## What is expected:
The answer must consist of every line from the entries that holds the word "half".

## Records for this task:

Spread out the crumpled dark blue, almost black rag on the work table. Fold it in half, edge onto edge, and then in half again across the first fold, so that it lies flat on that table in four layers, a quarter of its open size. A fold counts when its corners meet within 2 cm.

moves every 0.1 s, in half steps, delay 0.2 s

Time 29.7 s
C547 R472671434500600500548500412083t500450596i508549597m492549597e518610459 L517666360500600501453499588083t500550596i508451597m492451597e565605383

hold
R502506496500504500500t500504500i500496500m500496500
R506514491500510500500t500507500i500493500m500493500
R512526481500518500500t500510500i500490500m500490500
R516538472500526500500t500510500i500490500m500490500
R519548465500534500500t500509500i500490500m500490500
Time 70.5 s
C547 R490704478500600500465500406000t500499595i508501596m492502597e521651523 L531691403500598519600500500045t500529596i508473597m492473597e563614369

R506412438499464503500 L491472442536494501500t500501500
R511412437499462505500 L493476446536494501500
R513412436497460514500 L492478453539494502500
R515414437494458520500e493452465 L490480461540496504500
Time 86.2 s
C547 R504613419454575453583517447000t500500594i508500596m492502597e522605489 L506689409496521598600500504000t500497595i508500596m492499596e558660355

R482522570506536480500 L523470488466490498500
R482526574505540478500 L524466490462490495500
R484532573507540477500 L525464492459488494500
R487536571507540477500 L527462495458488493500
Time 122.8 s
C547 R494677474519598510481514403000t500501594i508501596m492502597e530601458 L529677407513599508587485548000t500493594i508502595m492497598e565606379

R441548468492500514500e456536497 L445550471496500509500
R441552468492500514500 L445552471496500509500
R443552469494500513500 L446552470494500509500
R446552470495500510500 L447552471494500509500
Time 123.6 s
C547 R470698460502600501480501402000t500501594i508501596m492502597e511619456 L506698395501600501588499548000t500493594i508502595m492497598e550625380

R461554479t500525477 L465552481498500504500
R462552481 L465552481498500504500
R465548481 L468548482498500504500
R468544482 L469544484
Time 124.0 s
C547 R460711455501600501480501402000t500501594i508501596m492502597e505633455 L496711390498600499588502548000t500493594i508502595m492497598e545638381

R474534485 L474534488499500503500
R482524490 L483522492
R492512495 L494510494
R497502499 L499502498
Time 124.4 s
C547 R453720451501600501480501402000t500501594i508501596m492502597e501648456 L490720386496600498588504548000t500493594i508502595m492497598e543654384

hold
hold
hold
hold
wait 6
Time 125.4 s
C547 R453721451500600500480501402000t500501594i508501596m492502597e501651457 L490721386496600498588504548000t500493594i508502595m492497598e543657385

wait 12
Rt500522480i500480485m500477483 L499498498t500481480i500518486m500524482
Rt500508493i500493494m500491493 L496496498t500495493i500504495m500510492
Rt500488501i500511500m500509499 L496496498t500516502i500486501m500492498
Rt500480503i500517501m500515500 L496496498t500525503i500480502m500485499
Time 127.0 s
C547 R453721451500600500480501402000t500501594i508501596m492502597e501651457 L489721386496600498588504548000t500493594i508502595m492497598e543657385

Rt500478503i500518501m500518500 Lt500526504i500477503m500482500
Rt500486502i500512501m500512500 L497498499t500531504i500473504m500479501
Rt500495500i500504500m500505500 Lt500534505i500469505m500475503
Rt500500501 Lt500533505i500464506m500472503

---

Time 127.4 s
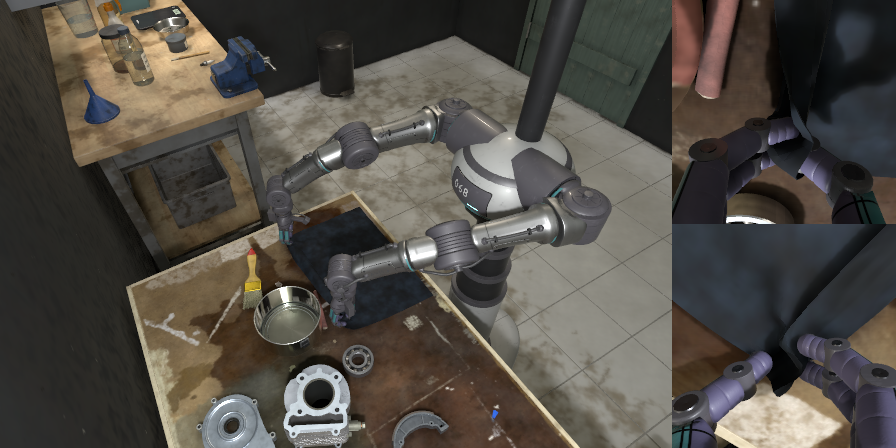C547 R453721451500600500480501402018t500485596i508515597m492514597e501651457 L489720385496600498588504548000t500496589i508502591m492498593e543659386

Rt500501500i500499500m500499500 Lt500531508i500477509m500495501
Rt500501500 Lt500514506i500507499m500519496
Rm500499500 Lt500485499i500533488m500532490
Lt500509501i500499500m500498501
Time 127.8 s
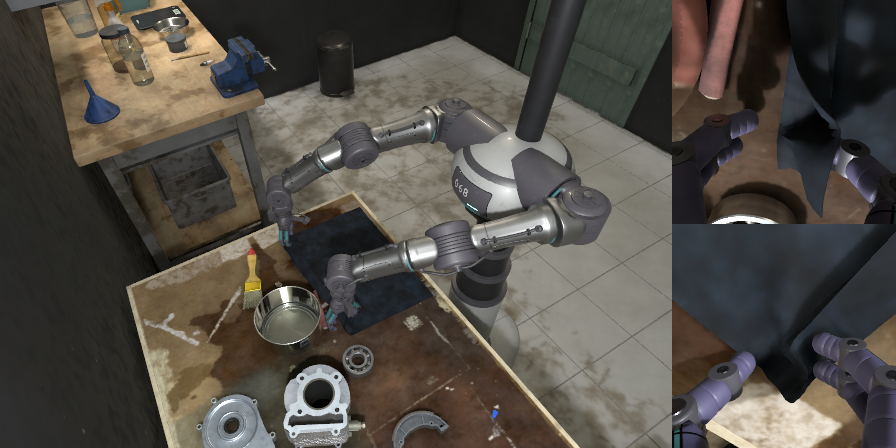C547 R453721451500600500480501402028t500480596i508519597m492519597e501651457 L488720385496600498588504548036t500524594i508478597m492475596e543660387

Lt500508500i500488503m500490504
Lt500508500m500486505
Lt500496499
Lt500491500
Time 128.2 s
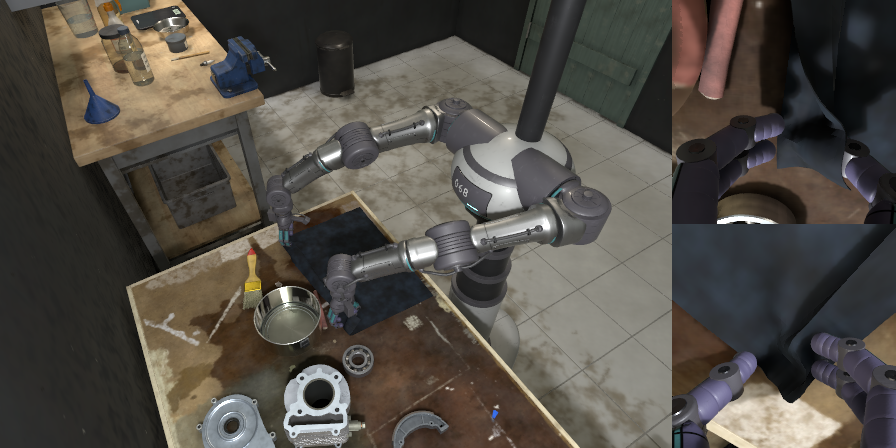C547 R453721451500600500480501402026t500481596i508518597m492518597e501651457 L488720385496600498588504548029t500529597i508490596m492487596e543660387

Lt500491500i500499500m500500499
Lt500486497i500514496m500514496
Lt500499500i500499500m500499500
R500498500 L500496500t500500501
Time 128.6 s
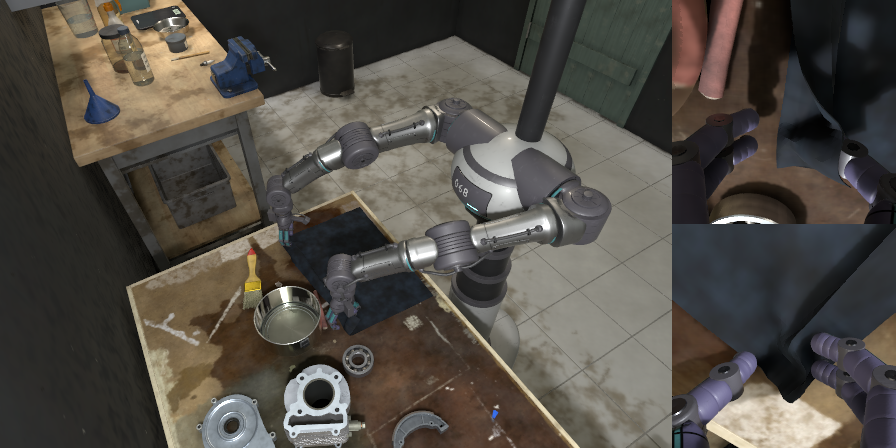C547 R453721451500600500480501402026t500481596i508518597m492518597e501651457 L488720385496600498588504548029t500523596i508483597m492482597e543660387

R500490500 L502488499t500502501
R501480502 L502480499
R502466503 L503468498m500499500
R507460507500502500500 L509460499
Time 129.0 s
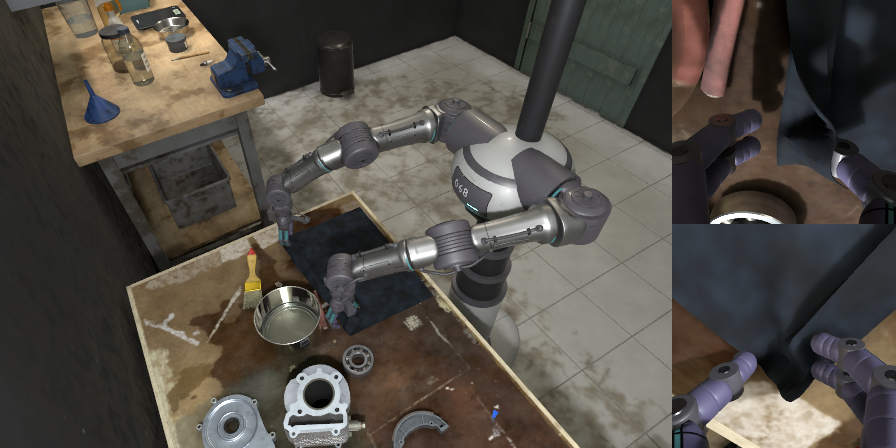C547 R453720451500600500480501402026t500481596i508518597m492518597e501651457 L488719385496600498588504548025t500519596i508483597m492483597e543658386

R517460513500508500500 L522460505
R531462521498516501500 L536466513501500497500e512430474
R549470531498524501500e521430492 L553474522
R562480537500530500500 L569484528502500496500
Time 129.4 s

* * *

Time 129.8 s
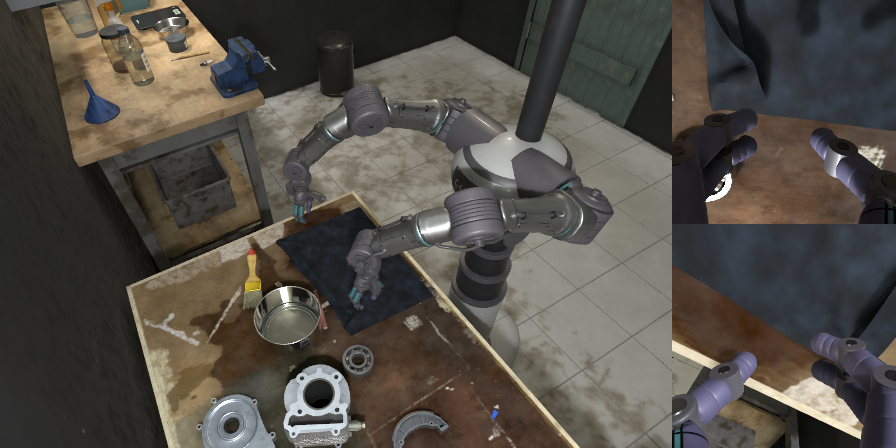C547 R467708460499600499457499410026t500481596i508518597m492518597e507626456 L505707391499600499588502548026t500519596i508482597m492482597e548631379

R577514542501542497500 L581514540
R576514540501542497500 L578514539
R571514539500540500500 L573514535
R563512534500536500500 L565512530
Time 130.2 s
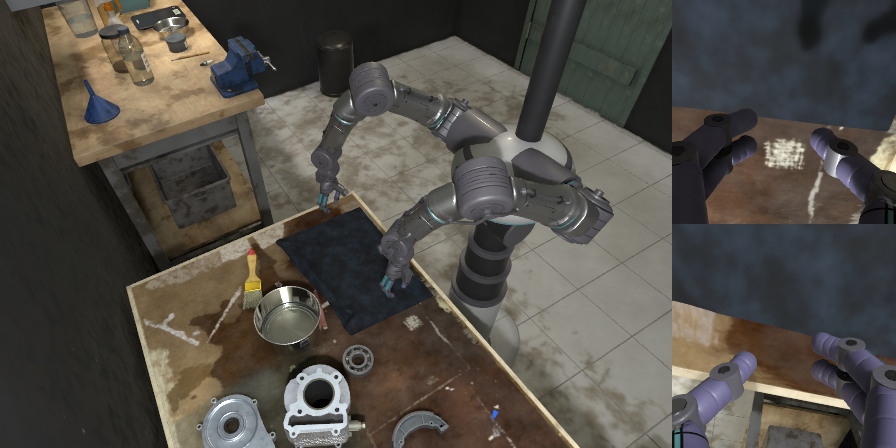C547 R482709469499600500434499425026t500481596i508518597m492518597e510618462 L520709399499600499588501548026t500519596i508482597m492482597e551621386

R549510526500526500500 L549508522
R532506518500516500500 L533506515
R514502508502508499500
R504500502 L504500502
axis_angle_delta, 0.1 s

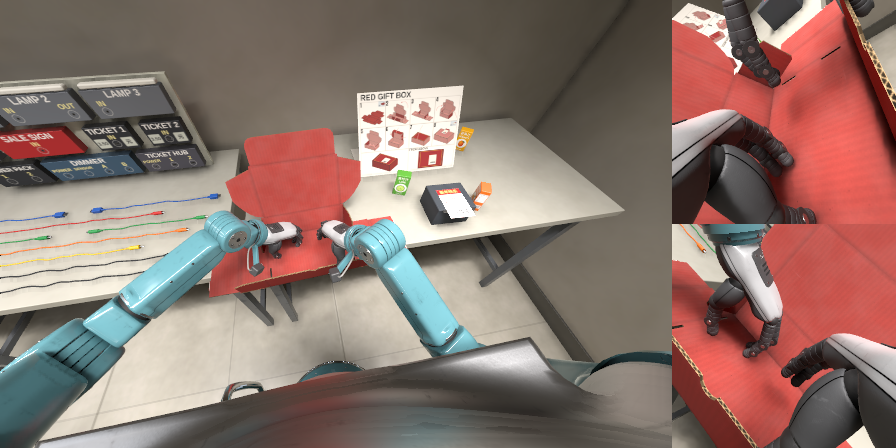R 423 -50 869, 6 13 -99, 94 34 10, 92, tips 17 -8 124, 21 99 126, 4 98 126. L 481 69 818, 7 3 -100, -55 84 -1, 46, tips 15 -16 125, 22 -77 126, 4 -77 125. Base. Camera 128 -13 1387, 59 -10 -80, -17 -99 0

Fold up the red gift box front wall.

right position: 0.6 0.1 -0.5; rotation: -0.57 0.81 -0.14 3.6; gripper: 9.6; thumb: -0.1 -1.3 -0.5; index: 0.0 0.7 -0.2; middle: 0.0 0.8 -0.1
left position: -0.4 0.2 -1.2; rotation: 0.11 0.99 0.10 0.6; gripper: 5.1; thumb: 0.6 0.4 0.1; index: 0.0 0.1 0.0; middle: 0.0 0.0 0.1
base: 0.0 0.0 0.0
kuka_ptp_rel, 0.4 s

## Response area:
Spread out the crumpled dark blue, almost black rag on the work table. Fold it in half, edge onto edge, and then in half again across the first fold, so that it lies flat on that table in four layers, a quarter of its open size. A fold counts when its corners meet within 2 cm.
moves every 0.1 s, in half steps, delay 0.2 s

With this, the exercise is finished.